Lovie catches my eye and nods toward Thomas, who is rubbing his chin. What I see gives me chills. If it weren't for my level head, I'd probably accuse him on the spot.

“Mr. Whitenton, you'd better put something on those scratches on your hands.” I'm proud of my even tone. Only Lovie knows I'm barely holding myself together. “How'd you get them?”

“Oh. These?” He sticks his hands in his bathrobe pockets. “The attacker must have scratched me in the scuffle.”

“What scuffle?”

Why didn't he mention it before? Was he lying when he said the attacker ran out when he walked in. Or is he lying now? I don't ask for fear of putting him on the defensive. You learn more if people think you trust them.

“There was so much commotion going on, I guess I forgot.”

“I should call Daddy,” Lovie says.

“Don't you dare call Charlie.” Mama practically leaps out of the bed. “The day I need somebody keeping tabs on me is the day you can put me in a nursing home.”

Mama's performance is interrupted by the arrival of the police. Unfortunately it's the sugar coated baby cop, and his tough as nails partner, who want to know what I'm doing at the scene of another attack.

They look skeptical when I explain, but I'm not about to be intimidated. I stick around for their questions. Unfortunately, I don't learn a new thing.

It's nearly dawn when Lovie and I leave, and my stomach is starting to rumble.

“I can't sleep,” I tell Lovie. “Let's get out of this hotel. Someplace quiet. Besides, Elvis needs some real exercise.”

“The river,” she says.

I don't even take time to change clothes. They're almost dry and who's going to see me anyway? We grab a bag of his dog food, some doughnuts from Lovie's stash, and coffee made in the room, then head to the riverside park.

In the damp chill of dawn, we sit on benches with the rising sun at our backs, loading up on carbs and sugar. The play of color and light across the water is spectacular. Of one accord (Lovie and I can practically read each other's mind), we don't talk. Awe leaves no room for murder.

Until today “the mighty Mississippi” was merely a term I've heard since grade school. Now it's a visceral feeling, a bone-deep affirmation.

“It makes you feel like you ought to sing,” Lovie says.

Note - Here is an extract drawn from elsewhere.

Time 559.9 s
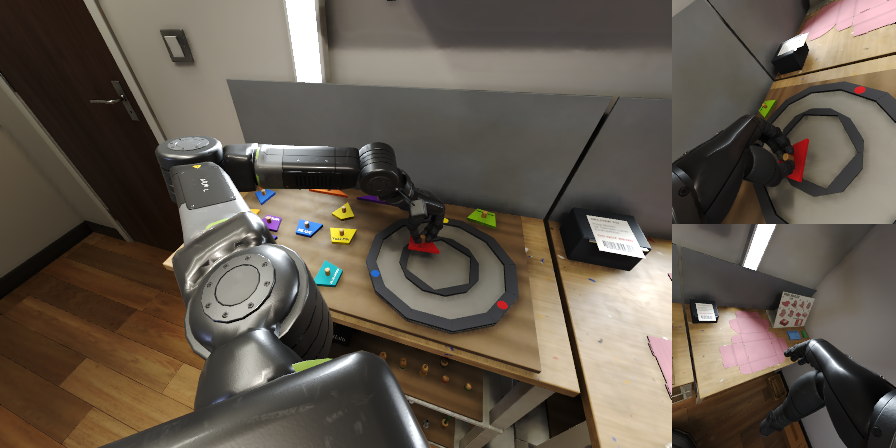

Why not? Maybe it will bring some sanity into chaos. Lovie and I sing duets at Wildwood Chapel all the time. When I start “How Great Thou Art” in a clear, high soprano, she joins in with a dusky-voiced alto.

Naturally Elvis prances up, throws back his head, and howls. It was one of his alter ego's biggest hits and his favorite song, to boot.

But music can't compete with murder, and the song peters out. My dog trots off to pee on an oak tree, and I start putting two and two together.

“I think Mr. Whitenton might have killed Gloria Divine,” I tell Lovie. “And maybe even Babs Mabry Mims.”

“What makes you think that? The scratches?”